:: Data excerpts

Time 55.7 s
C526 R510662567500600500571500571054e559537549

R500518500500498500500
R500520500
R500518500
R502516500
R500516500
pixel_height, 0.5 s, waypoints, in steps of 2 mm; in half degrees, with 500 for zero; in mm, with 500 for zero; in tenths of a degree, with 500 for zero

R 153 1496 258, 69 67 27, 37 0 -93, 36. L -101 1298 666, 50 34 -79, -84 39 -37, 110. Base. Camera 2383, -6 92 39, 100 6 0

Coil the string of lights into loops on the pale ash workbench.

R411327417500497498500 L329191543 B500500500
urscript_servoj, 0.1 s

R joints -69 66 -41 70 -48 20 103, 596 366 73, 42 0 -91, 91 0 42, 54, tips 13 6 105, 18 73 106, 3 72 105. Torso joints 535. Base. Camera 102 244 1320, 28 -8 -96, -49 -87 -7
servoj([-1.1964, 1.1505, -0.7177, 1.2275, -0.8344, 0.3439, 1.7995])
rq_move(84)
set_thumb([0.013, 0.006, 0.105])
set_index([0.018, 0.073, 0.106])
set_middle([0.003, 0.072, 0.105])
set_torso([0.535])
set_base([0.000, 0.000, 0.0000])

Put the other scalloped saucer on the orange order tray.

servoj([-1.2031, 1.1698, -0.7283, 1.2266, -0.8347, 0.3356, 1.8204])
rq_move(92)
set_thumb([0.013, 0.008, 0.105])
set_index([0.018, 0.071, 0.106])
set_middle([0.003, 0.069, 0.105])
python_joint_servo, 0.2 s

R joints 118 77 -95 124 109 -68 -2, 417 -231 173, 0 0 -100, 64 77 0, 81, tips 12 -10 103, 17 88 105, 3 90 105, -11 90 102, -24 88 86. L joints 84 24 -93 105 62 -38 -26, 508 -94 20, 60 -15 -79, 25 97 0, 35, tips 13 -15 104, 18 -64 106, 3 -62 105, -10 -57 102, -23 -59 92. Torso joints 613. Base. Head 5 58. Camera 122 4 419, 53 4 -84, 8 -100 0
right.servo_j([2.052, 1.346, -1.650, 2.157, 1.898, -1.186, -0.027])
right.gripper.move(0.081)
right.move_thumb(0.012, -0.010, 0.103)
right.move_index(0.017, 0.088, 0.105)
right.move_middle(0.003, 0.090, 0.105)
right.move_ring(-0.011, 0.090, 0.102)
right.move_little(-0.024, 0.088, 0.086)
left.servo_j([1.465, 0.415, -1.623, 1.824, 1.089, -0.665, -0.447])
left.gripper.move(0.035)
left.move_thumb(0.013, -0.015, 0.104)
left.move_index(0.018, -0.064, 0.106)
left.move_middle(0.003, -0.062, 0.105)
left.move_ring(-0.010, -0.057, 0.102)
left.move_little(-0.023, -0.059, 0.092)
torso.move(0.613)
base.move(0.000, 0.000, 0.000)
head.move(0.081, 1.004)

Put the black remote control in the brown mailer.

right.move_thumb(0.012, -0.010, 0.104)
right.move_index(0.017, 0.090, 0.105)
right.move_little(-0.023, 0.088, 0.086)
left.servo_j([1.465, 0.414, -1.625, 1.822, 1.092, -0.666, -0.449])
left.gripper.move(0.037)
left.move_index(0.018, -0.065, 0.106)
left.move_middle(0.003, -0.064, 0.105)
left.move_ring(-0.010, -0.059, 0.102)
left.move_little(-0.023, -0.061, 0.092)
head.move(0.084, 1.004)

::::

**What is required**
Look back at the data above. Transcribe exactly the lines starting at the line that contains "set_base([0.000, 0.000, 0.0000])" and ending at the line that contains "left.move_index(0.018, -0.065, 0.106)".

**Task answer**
set_base([0.000, 0.000, 0.0000])

Put the other scalloped saucer on the orange order tray.

servoj([-1.2031, 1.1698, -0.7283, 1.2266, -0.8347, 0.3356, 1.8204])
rq_move(92)
set_thumb([0.013, 0.008, 0.105])
set_index([0.018, 0.071, 0.106])
set_middle([0.003, 0.069, 0.105])
python_joint_servo, 0.2 s

R joints 118 77 -95 124 109 -68 -2, 417 -231 173, 0 0 -100, 64 77 0, 81, tips 12 -10 103, 17 88 105, 3 90 105, -11 90 102, -24 88 86. L joints 84 24 -93 105 62 -38 -26, 508 -94 20, 60 -15 -79, 25 97 0, 35, tips 13 -15 104, 18 -64 106, 3 -62 105, -10 -57 102, -23 -59 92. Torso joints 613. Base. Head 5 58. Camera 122 4 419, 53 4 -84, 8 -100 0
right.servo_j([2.052, 1.346, -1.650, 2.157, 1.898, -1.186, -0.027])
right.gripper.move(0.081)
right.move_thumb(0.012, -0.010, 0.103)
right.move_index(0.017, 0.088, 0.105)
right.move_middle(0.003, 0.090, 0.105)
right.move_ring(-0.011, 0.090, 0.102)
right.move_little(-0.024, 0.088, 0.086)
left.servo_j([1.465, 0.415, -1.623, 1.824, 1.089, -0.665, -0.447])
left.gripper.move(0.035)
left.move_thumb(0.013, -0.015, 0.104)
left.move_index(0.018, -0.064, 0.106)
left.move_middle(0.003, -0.062, 0.105)
left.move_ring(-0.010, -0.057, 0.102)
left.move_little(-0.023, -0.059, 0.092)
torso.move(0.613)
base.move(0.000, 0.000, 0.000)
head.move(0.081, 1.004)

Put the black remote control in the brown mailer.

right.move_thumb(0.012, -0.010, 0.104)
right.move_index(0.017, 0.090, 0.105)
right.move_little(-0.023, 0.088, 0.086)
left.servo_j([1.465, 0.414, -1.625, 1.822, 1.092, -0.666, -0.449])
left.gripper.move(0.037)
left.move_index(0.018, -0.065, 0.106)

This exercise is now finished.